Answer: $5^2=25$ and $25^2=225$.

Proof. Since a perfect square cannot have its last digit $2$, $N$ must be of the form: $$N=22\dots 225=22\dots 200+25=100\cdot 2\cdot 11\dots 1+25=100\cdot 2\cdot \frac{10^{n-1}-1}{9}+25,$$ where the digit $2$ there exists $n$ times, $n\ge 1$.

Working mod $10$, then $N=(10k+v{)}^2$, $0\le v<10$, where $k$ is a positive integer, we can see that only in the case $N=(10k+5{)}^2$ results a positive integer leading to $25$. Then we have $$100\cdot 2\cdot \frac{10^{n-1}-1}{9}+25=(10k+5{)}^2,(1)$$ or equivalently $$9k^2+9k-2(10^{n-1}-1)=0.(2)$$ Since $k$ is a positive integer, the discriminant of the equation (2) must be perfect square, that is $\Delta =9(8\cdot 10^{n-1}+1)$ must be perfect square.

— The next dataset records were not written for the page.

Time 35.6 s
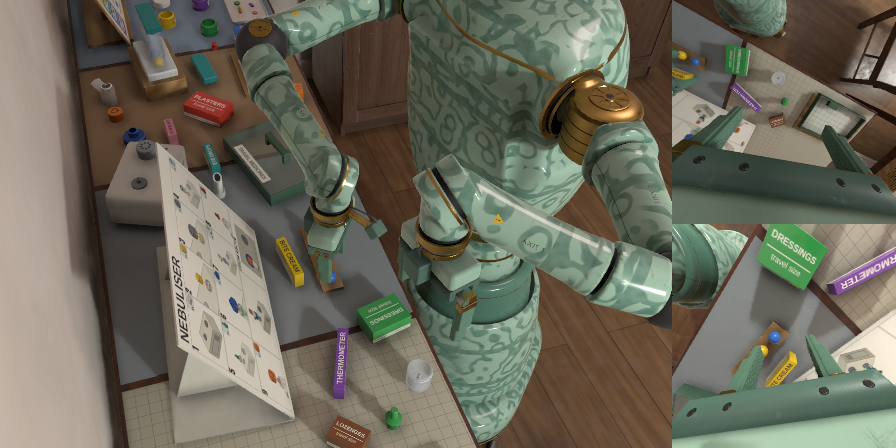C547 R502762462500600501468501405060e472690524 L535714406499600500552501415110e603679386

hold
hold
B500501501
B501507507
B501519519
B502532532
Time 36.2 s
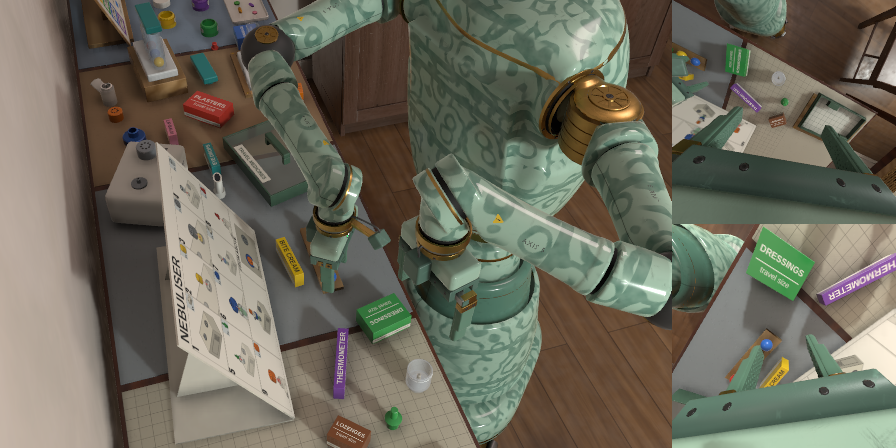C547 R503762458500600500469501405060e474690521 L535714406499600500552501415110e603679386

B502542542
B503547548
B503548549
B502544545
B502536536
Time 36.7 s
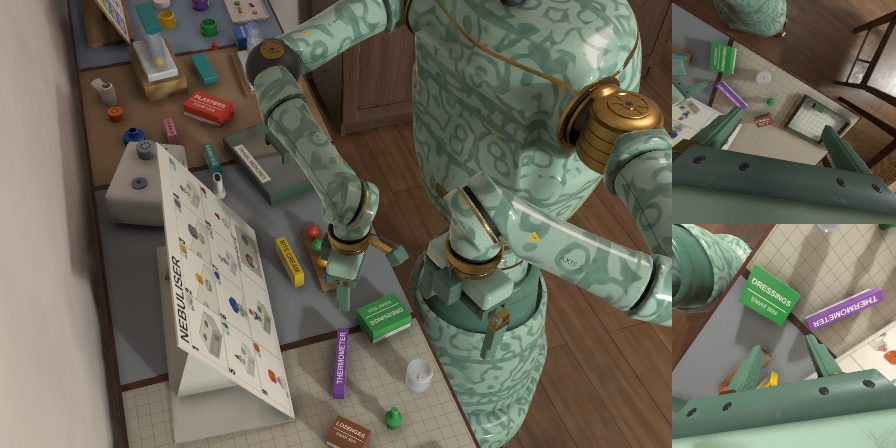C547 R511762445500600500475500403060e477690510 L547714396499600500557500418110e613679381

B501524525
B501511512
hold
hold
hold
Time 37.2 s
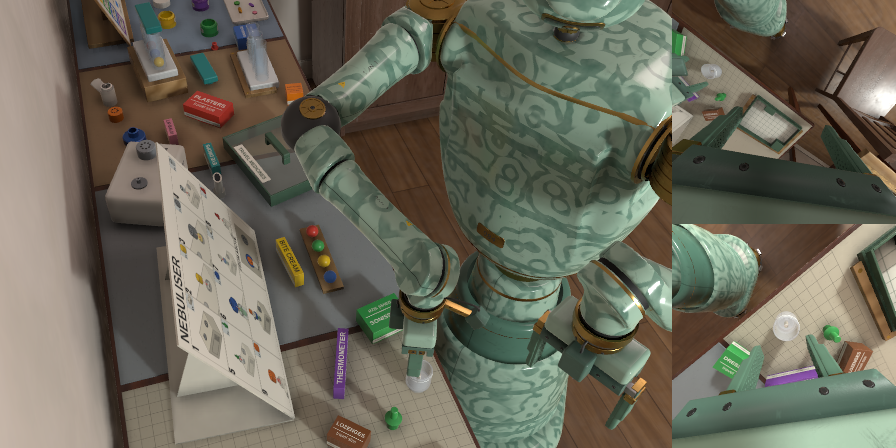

Thus we must have $$8\cdot 10^{n-1}+1=x^2,$$ for some odd integer $x>1$. If $x=2m+1$, $m\ge 1$, then: $$8\cdot 10^{n-1}=x^2-1=(x-1)(x+1)=4m(m+1)\Rightarrow$$ $$2^n\cdot 5^{n-1}=m(m+1),(3)$$ with $(m,m+1)=1$. We distinguish cases with respect to $n$:

If $n=1$, then $m=1$, $k=0$ and $N=25$. If $n=2$, then $m=4$, $k=1$ and $N=225$. * If $n\ge 3$, since $5^{n-1}>4^{n-1}=2^{2n-2}>2^n$, from equation (3) we get: $$2^n=m\text{ and }{5}^{n-1}=m+1,$$ and so $m=5^{n-1}-1=4\cdot (5^{n-2}+\cdots +1)>4\cdot 4^{n-2}=4^{n-1}>2^n=m$, absurd.